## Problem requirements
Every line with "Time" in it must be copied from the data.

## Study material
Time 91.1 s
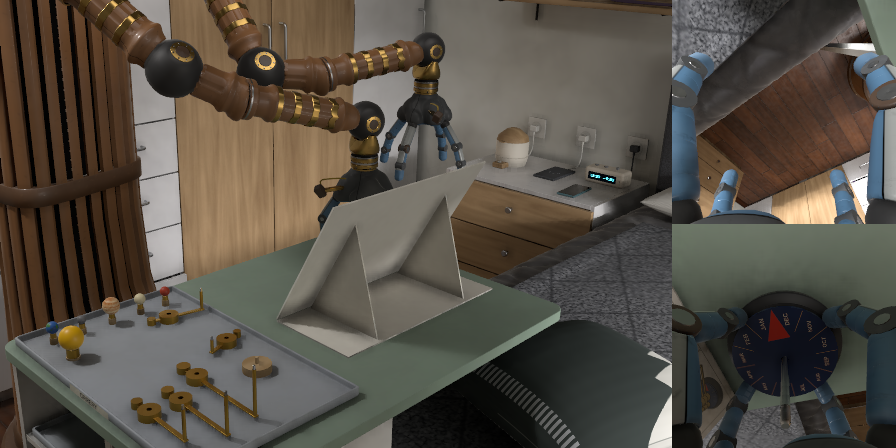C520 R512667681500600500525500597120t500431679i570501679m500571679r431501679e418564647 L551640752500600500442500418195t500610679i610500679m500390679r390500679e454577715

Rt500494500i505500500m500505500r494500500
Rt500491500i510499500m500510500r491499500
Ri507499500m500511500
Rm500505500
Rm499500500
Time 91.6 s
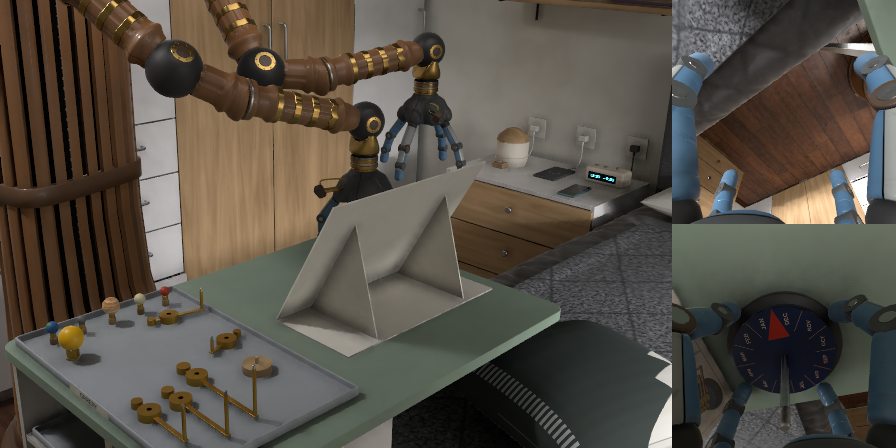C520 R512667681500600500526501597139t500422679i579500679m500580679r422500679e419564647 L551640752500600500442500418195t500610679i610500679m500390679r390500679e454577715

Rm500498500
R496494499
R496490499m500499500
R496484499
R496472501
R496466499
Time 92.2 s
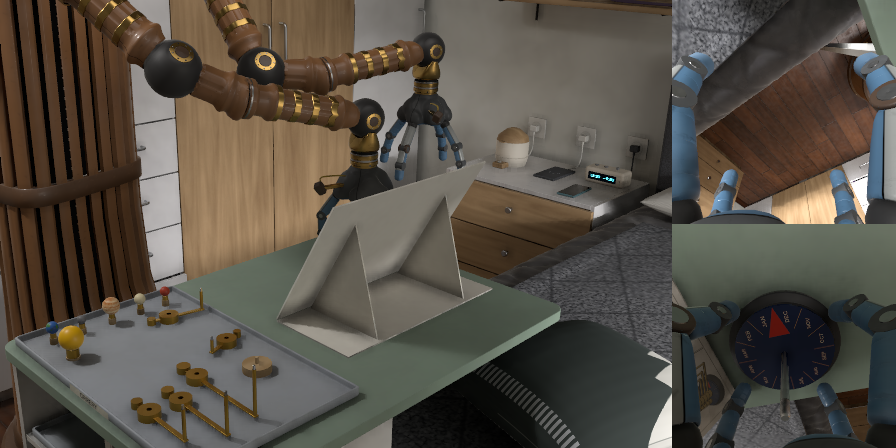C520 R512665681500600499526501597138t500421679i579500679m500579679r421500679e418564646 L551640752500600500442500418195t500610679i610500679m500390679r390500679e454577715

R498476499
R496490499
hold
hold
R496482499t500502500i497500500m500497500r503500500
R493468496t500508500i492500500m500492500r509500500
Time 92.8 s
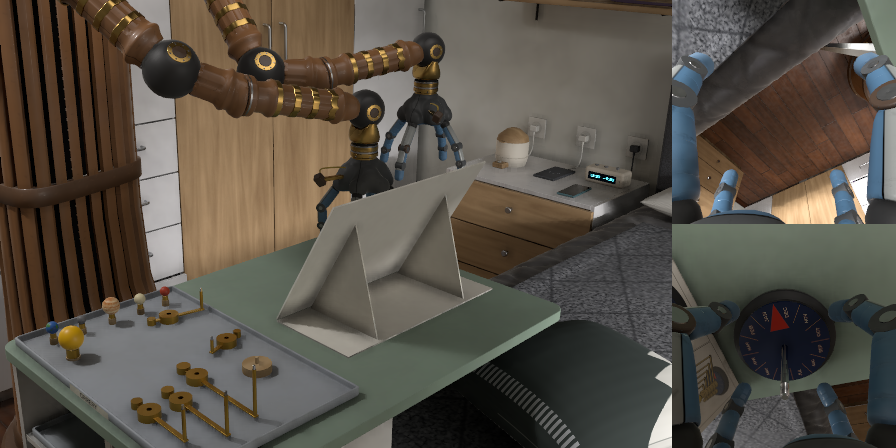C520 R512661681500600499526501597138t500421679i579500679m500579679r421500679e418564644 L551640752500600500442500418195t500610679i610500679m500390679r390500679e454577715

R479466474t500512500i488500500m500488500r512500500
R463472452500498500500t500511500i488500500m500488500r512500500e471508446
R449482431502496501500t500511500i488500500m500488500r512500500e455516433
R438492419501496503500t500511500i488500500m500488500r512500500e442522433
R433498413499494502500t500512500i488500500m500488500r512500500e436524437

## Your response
Time 91.1 s
Time 91.6 s
Time 92.2 s
Time 92.8 s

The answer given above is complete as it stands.